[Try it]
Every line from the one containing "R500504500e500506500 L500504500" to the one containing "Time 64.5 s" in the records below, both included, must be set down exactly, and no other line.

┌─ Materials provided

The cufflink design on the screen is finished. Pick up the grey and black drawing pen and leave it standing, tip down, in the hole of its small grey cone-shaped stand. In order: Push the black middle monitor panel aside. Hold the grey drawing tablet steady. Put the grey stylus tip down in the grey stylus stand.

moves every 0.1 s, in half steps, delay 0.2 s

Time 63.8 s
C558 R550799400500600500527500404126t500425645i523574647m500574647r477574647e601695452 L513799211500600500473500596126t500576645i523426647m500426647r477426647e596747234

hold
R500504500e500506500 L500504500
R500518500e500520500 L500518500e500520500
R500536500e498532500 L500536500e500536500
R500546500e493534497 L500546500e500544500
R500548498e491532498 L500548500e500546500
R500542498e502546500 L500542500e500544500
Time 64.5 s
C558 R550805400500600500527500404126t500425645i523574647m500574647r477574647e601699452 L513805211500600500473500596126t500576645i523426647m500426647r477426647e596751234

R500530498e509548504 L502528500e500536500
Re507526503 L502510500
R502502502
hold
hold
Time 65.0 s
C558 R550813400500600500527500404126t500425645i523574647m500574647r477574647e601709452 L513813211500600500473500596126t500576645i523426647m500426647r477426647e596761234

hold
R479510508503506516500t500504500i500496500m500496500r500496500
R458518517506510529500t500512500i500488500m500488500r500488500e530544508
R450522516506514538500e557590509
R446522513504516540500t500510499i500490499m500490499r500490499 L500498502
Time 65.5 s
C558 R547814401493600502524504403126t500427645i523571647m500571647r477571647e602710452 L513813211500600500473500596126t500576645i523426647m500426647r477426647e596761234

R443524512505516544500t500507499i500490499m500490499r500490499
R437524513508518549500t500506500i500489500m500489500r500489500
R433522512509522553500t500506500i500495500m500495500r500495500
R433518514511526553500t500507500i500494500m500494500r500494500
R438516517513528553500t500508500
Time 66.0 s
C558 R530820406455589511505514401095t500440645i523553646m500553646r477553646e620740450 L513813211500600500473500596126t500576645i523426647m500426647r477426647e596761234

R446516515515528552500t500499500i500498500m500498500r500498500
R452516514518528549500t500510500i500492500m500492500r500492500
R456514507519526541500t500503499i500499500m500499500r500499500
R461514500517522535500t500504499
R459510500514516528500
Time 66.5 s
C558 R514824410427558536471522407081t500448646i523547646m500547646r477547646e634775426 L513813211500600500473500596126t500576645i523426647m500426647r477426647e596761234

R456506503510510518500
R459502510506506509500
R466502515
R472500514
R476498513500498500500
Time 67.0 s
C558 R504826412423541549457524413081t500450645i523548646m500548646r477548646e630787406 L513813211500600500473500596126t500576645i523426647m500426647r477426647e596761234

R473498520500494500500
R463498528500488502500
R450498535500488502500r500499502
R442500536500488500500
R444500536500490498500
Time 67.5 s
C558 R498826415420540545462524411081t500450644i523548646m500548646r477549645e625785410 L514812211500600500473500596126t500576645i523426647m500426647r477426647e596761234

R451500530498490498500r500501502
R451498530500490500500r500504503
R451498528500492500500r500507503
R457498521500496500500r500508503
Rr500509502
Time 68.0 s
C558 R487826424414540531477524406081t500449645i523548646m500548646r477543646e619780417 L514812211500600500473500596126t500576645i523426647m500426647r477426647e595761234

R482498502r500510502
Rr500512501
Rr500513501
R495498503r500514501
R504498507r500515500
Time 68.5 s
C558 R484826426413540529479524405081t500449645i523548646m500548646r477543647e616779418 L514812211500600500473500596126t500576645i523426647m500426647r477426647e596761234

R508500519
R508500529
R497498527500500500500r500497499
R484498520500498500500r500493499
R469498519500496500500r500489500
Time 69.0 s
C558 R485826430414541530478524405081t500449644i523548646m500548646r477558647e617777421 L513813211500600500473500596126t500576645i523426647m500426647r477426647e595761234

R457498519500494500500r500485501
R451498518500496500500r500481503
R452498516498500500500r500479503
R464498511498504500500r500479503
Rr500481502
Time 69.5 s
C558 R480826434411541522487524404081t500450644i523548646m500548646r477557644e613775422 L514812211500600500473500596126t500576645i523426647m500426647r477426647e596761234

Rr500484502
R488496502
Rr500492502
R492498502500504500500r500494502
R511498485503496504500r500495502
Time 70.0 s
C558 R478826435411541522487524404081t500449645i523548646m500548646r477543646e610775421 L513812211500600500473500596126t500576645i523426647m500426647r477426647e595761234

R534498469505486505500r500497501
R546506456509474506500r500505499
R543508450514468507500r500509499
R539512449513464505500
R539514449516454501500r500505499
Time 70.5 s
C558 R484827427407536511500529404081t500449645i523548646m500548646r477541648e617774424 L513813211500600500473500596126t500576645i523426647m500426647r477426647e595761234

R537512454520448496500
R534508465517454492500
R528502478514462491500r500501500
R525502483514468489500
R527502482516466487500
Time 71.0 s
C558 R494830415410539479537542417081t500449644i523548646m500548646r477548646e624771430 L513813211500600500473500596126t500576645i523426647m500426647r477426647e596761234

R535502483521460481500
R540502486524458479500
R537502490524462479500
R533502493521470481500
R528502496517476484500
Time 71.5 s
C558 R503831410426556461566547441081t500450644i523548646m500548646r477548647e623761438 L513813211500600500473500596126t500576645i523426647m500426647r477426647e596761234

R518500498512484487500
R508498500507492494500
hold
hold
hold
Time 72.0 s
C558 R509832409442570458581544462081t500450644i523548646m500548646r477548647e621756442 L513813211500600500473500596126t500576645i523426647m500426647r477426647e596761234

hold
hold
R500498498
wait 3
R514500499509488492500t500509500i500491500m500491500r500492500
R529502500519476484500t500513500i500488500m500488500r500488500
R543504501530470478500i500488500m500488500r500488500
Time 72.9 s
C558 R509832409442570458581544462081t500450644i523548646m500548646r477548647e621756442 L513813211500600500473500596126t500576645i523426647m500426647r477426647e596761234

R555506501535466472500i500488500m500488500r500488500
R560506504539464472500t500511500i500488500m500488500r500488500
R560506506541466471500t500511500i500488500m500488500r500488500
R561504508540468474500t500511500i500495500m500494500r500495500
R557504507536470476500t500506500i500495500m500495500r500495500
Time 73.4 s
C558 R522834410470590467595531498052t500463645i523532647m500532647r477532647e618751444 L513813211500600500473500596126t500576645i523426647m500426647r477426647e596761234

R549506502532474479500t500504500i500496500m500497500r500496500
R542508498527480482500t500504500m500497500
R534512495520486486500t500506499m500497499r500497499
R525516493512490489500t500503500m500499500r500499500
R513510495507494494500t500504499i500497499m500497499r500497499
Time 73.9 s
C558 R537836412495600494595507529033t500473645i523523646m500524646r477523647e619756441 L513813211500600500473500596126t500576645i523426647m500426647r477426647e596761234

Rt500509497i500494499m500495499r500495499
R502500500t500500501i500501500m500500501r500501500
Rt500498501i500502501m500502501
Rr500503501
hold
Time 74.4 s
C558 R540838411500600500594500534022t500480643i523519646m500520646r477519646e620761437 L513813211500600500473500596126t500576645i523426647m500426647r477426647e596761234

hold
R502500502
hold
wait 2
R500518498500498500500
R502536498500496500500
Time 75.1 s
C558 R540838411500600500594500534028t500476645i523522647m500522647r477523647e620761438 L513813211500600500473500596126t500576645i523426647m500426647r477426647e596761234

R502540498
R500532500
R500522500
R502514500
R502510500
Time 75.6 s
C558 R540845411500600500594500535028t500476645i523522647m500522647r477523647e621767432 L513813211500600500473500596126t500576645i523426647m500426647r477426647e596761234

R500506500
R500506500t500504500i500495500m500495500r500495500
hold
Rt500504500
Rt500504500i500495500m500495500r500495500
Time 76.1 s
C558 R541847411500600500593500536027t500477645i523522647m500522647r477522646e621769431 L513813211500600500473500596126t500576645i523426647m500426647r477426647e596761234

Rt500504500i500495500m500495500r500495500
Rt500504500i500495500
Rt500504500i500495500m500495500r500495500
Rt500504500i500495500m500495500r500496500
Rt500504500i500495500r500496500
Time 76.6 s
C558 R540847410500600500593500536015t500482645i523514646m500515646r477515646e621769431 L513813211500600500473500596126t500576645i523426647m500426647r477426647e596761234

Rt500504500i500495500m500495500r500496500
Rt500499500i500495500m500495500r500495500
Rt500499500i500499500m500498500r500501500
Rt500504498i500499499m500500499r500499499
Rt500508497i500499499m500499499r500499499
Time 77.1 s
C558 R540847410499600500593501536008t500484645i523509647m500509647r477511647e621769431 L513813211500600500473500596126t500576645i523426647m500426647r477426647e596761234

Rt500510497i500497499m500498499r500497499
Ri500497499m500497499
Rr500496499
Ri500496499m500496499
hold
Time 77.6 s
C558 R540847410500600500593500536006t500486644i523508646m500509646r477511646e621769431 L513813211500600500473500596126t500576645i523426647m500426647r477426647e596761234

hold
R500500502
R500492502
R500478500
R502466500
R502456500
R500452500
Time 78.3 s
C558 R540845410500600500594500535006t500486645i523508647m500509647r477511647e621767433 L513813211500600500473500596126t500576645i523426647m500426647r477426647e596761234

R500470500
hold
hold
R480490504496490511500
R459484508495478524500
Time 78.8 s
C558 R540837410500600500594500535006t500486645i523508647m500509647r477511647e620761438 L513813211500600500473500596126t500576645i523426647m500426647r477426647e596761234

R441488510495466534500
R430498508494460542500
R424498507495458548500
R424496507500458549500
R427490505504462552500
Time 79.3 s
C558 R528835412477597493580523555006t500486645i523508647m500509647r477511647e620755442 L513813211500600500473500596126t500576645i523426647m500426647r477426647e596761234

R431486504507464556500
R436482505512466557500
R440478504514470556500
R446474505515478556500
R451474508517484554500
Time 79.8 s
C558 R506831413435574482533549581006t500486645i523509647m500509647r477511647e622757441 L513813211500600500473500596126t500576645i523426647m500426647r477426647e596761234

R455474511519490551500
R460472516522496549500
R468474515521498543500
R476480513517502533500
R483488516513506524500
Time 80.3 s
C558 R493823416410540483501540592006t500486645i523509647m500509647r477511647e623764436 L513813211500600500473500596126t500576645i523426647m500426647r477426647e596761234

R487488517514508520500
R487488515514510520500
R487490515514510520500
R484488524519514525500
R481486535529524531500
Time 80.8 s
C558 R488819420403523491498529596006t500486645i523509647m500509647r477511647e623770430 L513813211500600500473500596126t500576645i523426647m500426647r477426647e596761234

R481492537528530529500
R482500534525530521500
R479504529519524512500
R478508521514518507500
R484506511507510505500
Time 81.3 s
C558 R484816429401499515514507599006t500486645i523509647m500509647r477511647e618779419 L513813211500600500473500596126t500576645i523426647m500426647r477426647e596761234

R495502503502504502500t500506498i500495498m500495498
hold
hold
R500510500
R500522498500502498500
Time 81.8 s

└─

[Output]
R500504500e500506500 L500504500
R500518500e500520500 L500518500e500520500
R500536500e498532500 L500536500e500536500
R500546500e493534497 L500546500e500544500
R500548498e491532498 L500548500e500546500
R500542498e502546500 L500542500e500544500
Time 64.5 s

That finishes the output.